President Donald Trump stepped out of the White House on Wednesday, and once again into the controversy surrounding his Supreme Court pick, Brett Kavanaugh. Trump still stands by his man — for the third day in a row he he sang his praises — but he also said explicitly that he'd like to hear from the judge's accuser. Trump wants to see what Christine Ford has to say about Kavanaugh.
The judge's confirmation process timeline remains unclear as the Senate Judiciary Committee and Kavanaugh's accuser, Christine Ford, work out under what terms she will testify. She wants an FBI investigation into her allegations of assault (which Kavanaugh denies). Committee Chair Sen. Chuck Grassley (R-Iowa) and the Republicans would rather skip that.
Trump was on his way to North Carolina to survey the response to Hurricane Florence when he stopped to take some questions from reporters. Asked about Kavanaugh, he mostly spoke positively about the candidate — often calling him "Justice Kavanaugh." But the president also said he wants to hear from Ford. "I really want to see her," Trump told reporters over the roar of helicopter engines. "I really would want to see what she has to say."
Trump also left open the door to her testimony changing the course of the confirmation hearings. "Look, if she shows up and makes a credible showing, that will be very interesting and we’ll have to make a decision. But I can only say this: he’s such an outstanding man — very hard for me to imagine that anything happened," Trump said.

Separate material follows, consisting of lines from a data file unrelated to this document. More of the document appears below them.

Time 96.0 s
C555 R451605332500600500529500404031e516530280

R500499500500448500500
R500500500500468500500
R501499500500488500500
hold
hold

But he'd still rather hear from Ford. "If she shows up, that would be wonderful. If she doesn’t show up, that would be unfortunate,” Trump added.

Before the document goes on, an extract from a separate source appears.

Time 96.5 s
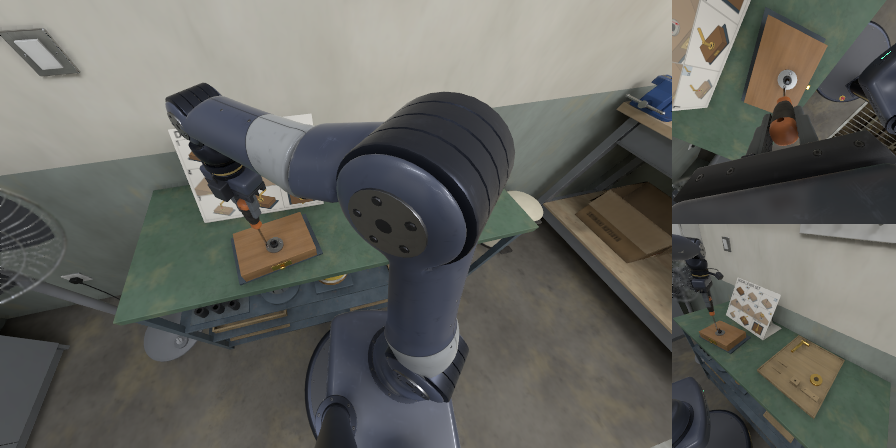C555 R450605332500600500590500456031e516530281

As for the requested FBI investigation, Trump said, "It seems that the FBI really doesn't do that." In 1991, when Anita Hill came forward to accuse Clarence Thomas of sexual harassment (which he denied), the Senate Judiciary Committee informed the White House and President George H.W. Bush requested an FBI investigation (which took just three days).
A reporter responded to Trump saying that the FBI would investigate if Trump asked them, and asked if he would do so. "Well, I would let the senators take their course, let the senators do what..." Trump said, trailing off. "They're doing a very good job. They've given a tremendous amount of time, they've already postponed a major hearing."

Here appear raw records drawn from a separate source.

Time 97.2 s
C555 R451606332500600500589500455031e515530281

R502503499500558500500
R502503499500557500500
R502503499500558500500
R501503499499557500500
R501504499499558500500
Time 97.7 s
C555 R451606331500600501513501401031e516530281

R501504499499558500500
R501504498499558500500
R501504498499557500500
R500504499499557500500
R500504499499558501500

Whether or not an investigation is called for, Grassley is pushing to move ahead and accused Sen. Dianne Feinstein (D-California) of trying to delay the confirmation by requesting the investigation only now when she first received a letter in July from Ford (Feinstein says she was keeping it confidential). "A simple answer to that would be why didn’t Dianne Feinstein send the request to the FBI on July the 30th instead of now?" Grassley said Wednesday.
Trump also pushed for the confirmation hearing to move on to make things easier on Kavanaugh and his family in his comments to reporters. "I think he’s an extraordinary man," Trump said of the judge. "I think he’s a man of great intellect, as I’ve been telling you, and he had this unblemished record. This is a very tough thing for him and his family. And we want to get it over with."
Grassley has said he will push for Ford to testify through this Friday.